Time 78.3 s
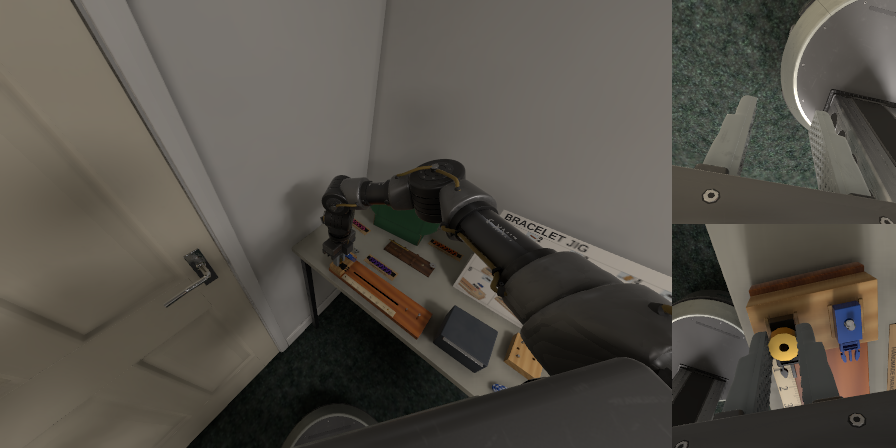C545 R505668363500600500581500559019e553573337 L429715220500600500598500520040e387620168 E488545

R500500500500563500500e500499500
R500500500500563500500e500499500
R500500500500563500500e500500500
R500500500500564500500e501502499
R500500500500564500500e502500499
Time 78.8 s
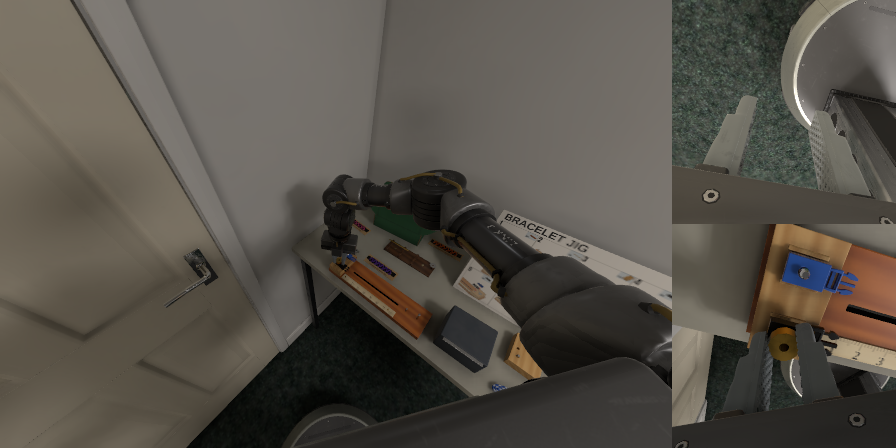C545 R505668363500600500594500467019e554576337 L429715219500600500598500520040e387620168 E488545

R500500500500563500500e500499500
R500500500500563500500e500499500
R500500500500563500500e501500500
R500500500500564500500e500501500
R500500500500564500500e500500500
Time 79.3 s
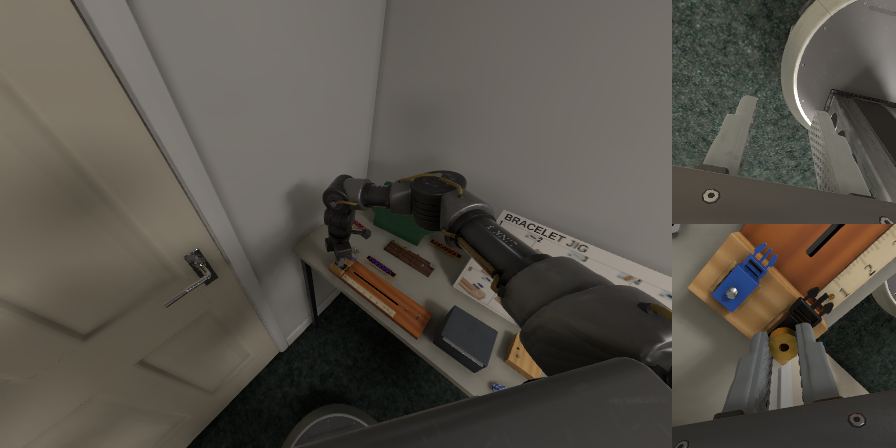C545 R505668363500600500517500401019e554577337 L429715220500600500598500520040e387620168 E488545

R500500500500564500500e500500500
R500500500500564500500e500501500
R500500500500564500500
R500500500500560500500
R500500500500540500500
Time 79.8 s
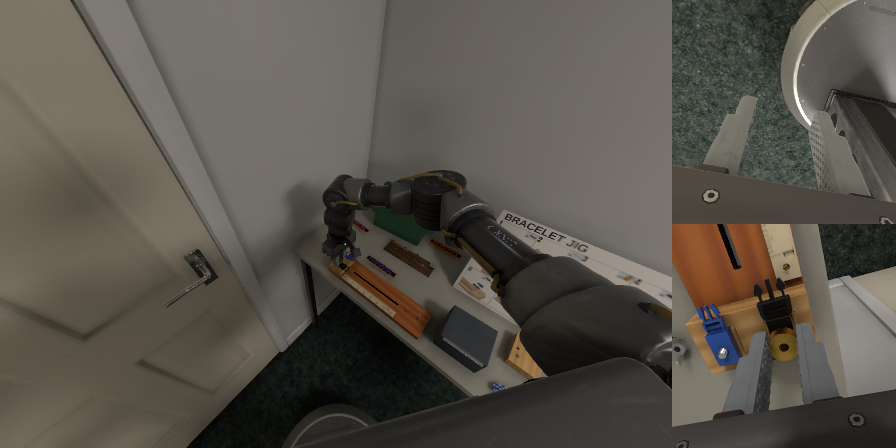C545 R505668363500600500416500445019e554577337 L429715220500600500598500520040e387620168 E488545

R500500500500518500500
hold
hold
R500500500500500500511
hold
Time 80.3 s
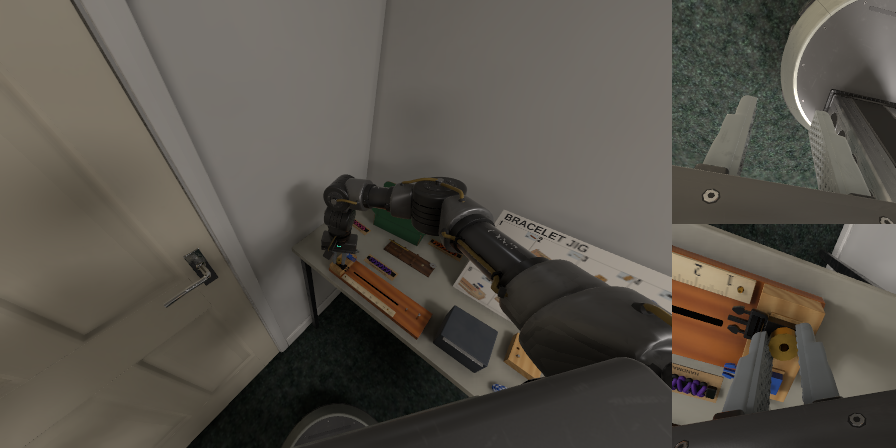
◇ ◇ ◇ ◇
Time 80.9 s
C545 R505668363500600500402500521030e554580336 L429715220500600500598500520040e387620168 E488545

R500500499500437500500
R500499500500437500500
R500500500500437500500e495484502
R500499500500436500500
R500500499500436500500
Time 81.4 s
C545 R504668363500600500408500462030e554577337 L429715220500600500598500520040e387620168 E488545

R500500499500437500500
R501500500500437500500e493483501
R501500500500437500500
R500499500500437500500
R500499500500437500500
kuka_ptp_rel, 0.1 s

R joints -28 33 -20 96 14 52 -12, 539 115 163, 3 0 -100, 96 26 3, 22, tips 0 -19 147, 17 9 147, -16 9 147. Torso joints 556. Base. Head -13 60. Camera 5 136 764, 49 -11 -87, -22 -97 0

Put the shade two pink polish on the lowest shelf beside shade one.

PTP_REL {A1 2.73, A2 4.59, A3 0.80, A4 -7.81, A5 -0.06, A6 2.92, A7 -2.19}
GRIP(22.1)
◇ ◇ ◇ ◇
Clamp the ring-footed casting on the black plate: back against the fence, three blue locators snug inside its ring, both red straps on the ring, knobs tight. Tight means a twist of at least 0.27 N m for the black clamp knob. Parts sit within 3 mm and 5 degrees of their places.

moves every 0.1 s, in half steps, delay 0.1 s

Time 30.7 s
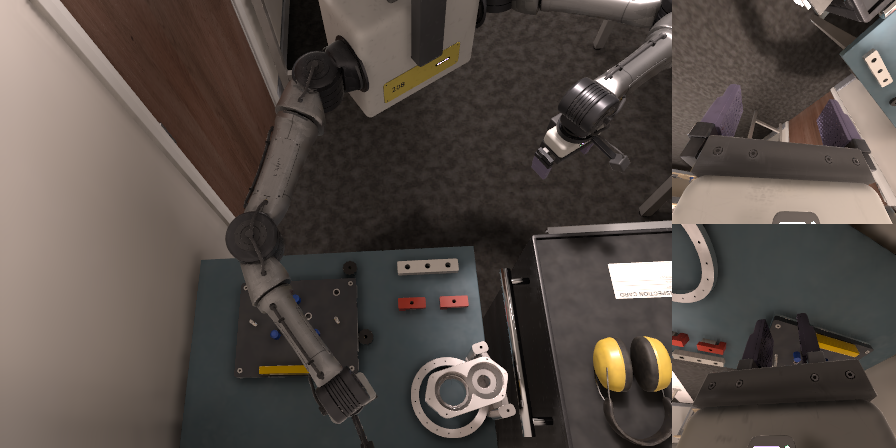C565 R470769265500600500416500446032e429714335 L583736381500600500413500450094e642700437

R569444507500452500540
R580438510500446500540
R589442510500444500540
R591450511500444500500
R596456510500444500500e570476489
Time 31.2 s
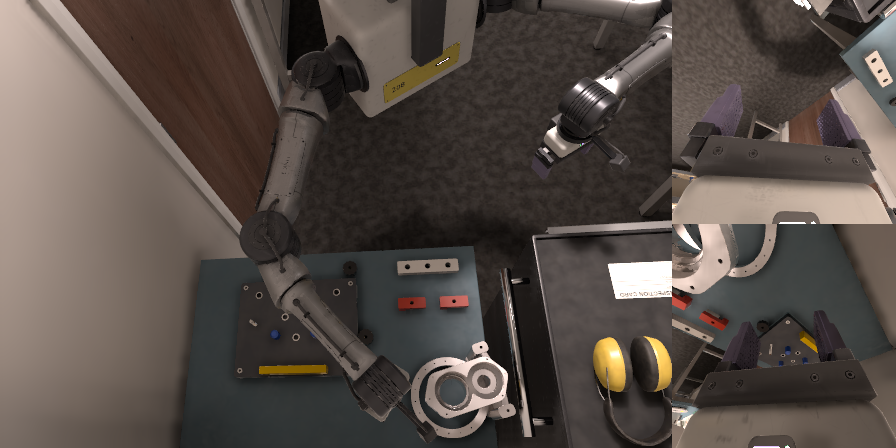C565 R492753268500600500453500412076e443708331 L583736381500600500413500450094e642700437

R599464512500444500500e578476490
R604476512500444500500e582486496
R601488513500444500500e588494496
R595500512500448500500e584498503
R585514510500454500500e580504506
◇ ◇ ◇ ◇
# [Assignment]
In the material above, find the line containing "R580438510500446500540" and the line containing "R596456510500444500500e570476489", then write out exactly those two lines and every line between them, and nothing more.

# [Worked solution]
R580438510500446500540
R589442510500444500540
R591450511500444500500
R596456510500444500500e570476489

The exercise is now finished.